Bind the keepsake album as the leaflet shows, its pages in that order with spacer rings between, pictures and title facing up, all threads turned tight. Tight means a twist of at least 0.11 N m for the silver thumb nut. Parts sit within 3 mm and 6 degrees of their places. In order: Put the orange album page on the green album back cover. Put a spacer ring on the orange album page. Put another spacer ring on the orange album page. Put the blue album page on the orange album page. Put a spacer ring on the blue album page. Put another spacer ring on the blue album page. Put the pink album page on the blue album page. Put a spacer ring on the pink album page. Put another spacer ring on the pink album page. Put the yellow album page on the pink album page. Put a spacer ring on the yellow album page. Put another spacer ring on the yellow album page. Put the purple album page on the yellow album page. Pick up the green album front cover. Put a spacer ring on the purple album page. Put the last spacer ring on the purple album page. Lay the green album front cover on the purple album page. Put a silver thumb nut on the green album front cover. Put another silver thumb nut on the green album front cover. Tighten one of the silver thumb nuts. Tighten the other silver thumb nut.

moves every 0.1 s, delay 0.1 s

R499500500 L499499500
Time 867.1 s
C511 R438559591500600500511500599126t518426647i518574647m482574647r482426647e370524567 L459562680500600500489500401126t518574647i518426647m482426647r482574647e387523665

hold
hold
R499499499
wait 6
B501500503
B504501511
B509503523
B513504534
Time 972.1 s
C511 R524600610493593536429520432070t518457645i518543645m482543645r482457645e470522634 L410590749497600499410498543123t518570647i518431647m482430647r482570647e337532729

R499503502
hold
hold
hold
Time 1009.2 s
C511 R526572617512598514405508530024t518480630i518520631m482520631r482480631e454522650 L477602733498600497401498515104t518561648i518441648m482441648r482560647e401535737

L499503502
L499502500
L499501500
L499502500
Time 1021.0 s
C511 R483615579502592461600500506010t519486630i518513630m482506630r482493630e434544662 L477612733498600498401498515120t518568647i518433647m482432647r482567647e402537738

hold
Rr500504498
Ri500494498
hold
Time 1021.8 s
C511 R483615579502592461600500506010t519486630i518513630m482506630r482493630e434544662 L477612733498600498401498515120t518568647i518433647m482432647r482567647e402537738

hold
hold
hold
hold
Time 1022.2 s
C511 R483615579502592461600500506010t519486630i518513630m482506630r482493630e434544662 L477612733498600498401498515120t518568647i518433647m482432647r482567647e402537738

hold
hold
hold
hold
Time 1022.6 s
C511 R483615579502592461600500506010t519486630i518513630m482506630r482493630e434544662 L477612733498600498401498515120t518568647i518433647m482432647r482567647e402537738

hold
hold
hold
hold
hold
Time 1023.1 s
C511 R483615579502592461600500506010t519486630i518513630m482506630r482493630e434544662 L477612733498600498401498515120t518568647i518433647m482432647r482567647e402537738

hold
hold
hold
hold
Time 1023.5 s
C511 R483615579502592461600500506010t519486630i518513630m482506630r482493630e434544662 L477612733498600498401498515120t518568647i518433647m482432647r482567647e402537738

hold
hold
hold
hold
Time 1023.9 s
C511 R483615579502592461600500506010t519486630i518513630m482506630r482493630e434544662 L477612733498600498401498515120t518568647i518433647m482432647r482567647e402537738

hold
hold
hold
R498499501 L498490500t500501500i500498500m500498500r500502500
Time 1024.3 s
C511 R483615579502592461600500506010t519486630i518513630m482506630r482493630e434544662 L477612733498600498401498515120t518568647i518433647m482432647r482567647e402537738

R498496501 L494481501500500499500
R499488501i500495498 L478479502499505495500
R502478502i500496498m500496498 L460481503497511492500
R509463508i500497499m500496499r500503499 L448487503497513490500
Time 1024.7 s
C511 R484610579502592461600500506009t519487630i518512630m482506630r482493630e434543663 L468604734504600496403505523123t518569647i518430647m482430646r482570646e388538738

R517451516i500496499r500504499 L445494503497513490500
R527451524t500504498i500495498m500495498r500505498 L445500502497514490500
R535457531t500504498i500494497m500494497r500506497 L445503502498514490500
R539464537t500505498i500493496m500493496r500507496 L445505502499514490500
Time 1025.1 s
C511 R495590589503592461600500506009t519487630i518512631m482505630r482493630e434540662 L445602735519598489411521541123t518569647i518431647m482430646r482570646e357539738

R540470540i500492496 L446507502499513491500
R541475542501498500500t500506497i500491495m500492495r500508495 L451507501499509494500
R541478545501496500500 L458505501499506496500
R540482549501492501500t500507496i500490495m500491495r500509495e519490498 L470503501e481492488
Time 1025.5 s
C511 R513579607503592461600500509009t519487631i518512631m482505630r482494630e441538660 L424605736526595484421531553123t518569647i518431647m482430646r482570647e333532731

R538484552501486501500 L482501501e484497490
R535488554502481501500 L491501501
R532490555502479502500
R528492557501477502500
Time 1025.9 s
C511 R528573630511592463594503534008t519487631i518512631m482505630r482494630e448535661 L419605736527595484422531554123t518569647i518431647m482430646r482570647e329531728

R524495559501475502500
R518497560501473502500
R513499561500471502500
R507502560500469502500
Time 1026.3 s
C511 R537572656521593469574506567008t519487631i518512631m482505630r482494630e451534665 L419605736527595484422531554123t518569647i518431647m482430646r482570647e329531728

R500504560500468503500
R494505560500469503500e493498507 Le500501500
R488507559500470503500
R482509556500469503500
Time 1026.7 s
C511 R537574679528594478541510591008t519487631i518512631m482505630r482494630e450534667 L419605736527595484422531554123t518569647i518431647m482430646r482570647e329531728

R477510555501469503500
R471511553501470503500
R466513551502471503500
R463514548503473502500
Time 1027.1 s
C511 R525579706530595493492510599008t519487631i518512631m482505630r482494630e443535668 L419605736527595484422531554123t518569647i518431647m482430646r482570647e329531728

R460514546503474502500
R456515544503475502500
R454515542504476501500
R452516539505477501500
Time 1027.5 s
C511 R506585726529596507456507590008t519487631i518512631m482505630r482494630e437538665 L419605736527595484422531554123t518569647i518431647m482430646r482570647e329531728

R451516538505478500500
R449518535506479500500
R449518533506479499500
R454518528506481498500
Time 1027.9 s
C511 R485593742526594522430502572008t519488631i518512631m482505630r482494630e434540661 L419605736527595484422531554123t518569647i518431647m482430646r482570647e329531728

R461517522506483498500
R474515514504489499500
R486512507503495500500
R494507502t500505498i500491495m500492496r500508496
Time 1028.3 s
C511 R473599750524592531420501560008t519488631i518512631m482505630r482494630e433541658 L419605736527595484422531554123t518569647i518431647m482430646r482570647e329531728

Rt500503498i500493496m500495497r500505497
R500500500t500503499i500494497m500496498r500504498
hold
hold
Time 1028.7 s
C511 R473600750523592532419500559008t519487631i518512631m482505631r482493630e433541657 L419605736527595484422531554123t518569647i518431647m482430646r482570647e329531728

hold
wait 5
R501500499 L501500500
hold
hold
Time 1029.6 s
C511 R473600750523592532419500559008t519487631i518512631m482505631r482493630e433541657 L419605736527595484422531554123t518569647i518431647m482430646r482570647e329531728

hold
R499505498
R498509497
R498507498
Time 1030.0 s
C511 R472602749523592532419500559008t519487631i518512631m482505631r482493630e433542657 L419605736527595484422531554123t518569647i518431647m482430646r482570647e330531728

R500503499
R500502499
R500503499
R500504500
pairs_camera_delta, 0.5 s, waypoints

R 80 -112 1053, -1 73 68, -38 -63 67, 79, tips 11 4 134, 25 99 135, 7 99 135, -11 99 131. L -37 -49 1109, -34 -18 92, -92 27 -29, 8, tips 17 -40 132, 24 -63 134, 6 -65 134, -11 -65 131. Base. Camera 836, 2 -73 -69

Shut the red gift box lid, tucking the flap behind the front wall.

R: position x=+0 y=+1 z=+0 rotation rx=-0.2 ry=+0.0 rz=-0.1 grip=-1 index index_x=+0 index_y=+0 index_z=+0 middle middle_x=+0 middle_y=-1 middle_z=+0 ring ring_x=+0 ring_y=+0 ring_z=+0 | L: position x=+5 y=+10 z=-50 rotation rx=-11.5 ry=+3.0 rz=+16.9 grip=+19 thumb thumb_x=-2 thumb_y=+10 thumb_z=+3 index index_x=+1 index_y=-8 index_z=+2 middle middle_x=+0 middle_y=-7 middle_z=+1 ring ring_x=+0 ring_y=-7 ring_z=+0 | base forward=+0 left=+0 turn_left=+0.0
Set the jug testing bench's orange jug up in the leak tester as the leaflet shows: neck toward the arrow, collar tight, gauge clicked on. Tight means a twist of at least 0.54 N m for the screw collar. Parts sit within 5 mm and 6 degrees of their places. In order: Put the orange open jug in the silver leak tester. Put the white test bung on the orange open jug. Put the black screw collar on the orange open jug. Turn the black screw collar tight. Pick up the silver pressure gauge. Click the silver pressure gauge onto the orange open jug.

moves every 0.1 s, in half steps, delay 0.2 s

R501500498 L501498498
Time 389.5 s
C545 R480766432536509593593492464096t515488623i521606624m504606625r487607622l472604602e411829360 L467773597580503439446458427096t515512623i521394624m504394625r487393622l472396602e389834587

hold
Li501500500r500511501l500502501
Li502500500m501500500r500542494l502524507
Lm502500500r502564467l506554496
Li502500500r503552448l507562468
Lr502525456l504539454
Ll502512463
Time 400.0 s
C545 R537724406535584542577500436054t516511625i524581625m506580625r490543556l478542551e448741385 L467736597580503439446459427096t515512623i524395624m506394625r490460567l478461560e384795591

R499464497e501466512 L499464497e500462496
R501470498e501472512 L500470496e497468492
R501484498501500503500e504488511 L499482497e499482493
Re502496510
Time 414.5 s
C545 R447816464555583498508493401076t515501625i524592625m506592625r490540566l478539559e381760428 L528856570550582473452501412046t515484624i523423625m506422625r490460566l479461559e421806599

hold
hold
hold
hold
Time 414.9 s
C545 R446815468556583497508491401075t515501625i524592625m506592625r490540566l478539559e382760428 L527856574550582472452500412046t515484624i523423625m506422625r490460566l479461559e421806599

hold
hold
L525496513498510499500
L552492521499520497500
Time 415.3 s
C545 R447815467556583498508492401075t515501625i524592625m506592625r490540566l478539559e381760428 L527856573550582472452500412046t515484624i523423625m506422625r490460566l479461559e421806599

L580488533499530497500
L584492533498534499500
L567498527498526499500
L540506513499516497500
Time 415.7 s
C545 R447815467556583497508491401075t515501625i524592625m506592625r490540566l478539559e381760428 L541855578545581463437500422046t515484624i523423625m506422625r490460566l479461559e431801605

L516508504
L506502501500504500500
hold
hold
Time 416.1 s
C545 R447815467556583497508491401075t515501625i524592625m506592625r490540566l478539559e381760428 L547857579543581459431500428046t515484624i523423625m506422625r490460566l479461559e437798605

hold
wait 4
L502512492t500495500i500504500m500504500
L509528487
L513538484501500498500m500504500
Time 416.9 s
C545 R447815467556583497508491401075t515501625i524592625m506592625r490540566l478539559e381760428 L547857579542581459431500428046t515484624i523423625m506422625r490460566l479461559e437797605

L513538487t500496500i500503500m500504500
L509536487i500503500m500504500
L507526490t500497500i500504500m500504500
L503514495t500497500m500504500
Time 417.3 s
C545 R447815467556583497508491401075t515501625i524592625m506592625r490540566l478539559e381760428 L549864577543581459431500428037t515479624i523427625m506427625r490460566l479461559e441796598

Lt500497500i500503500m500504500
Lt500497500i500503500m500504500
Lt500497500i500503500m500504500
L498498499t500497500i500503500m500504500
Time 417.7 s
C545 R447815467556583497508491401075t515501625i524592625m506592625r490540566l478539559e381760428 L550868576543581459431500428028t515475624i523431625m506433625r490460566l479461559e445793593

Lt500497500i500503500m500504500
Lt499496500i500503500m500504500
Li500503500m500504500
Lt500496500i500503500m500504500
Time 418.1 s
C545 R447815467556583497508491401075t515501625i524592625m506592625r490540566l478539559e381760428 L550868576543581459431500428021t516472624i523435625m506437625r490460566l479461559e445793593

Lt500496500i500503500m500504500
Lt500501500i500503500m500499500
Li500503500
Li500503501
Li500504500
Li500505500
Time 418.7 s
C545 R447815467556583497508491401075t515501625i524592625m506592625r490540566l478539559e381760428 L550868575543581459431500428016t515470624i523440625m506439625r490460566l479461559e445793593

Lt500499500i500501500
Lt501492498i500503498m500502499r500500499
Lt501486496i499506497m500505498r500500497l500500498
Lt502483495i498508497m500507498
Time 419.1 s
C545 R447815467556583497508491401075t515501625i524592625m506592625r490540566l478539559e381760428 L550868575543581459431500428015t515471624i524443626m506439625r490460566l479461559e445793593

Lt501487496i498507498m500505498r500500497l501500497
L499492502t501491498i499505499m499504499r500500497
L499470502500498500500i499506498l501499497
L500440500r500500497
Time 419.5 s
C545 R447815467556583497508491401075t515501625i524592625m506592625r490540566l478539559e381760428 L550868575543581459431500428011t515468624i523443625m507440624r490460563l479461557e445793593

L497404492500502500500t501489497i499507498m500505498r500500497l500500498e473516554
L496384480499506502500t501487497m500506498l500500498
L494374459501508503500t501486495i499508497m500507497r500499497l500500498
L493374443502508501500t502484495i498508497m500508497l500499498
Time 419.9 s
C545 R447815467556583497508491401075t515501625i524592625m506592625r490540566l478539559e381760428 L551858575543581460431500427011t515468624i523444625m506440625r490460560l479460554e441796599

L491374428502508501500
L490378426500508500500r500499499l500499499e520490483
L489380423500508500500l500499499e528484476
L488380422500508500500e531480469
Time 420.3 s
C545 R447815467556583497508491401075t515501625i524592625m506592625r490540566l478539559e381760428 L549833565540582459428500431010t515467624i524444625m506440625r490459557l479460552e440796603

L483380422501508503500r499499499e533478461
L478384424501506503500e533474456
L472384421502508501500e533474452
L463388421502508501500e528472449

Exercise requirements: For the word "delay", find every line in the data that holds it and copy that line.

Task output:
moves every 0.1 s, delay 0.1 s
moves every 0.1 s, in half steps, delay 0.2 s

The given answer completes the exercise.